According to the Bloomberg article, which, to its credit, Milberg Weiss openly quotes on its site, the law firm didn't bat an eye, choosing "to settle for $50 million before the jury could rule on punitive damages."

Just a drop in the bucket when you're earning many hundreds of millions.

Consumers Get the Hind Tit

Of course, there is a good societal reason to allow classes to be protected. But have you ever noticed the outcomes? Attorneys will come up with a global settlement that results in the attorneys "getting theirs" and the consumers getting string-tied crap. You buy the car and we'll give you a rebate. Here's the pile; you find your own pony.

Some firms find seeking out classes on whose behalf they might file an unseemly exercise in manufacturing litigation before it is requested. Others with a more proactive PR staff would say the big-time plaintiff's attorneys are providing a real service, allowing cash-poor injured parties to have some shot at compensation for some sort of injury. Otherwise, they say, some egregious actions would never be pursued. So perhaps the common good comes into play.

Are the class-action attorneys really trying to help people and deter evildoers, or have they just found the combination to Fort Knox?

Overlawyered.com chronicles the high cost of the system. Their Web site says, "Overlawyered.com explores an American legal system that too often turns litigation into a weapon against guilty and innocent alike, erodes individual responsibility, rewards sharp practice, enriches its participants at the public's expense, and resists even modest efforts at reform and accountability."

Class-action lawsuits are just a variation of other, less-glamorous cases that also rely on contingency fees. The premise is that few of these cases can be won; therefore, all the hard work that goes into prosecuting bad cases must be rewarded by a big payday when the outcome is favorable. Without contingency fees, people without a lot of money wouldn't be represented. Something like that.

The lawyers would argue it is a contract issue: Freedom of contract. If the plaintiff doesn't like my terms, let him go somewhere else. Let them eat cake, I guess.

I'll Do a Better Job if You Pay Me More

My question is, why should lawyers be allowed to gamble on their work?
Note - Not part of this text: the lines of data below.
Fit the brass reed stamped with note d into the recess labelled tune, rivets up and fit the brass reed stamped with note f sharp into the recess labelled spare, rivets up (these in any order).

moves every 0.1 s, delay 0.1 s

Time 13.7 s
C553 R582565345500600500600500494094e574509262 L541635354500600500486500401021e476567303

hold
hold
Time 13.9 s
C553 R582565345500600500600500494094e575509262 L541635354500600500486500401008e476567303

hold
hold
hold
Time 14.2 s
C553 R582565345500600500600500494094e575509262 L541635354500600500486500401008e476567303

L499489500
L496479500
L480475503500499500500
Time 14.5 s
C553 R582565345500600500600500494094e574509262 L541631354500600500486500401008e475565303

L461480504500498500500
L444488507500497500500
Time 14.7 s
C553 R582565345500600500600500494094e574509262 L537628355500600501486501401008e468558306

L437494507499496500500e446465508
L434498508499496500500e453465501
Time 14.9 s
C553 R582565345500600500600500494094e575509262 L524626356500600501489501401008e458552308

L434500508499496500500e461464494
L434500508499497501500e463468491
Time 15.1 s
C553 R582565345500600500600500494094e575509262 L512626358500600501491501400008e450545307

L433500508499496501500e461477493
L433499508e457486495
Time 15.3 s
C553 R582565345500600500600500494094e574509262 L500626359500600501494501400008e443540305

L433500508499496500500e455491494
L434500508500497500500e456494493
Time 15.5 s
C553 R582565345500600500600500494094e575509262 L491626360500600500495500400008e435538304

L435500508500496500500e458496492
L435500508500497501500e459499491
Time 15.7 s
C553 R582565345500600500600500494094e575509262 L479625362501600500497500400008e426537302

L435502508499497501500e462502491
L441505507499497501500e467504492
Why is their work any more billable if they win than if they lose? Weren't they working as hard as they could have been? Does the vague possibility of a big payday somehow motivate them to do a better job? Why weren't they doing their best job in the first place?

How many ethical communicators do you know who say, "I'll do my best work, but won't charge you as much if we don't succeed. However, if we do succeed, my work somehow becomes more valuable, so you'll owe me more money."?

Can you get away with that?

My contingency proposal: When they win, pay those greedy bastards only for the hours expended. However, include a weighting factor that takes into account their success record and the profession's success record in similar types of actions. If they're better than average, they get more money. If they're merely betting on the come and not particularly successful, previous results will penalize them. But relate their compensation to the hours of work performed, not to the litigation lottery wheel spun in a closed jury room.

Actually, some judges are trying to equalize the system. They can make summary judgments. Courts sometimes decide that billings were exorbitant; judges may look at the likelihood of success and include some multiplier -- or a "divider" -- to affect the fee.

I'm pretty good at my profession. I almost would be willing to allow a judge to determine how much more or less than "standard" I should earn on a given high-risk project.

Except that a judge was once a lawyer, and he may have read these commentaries!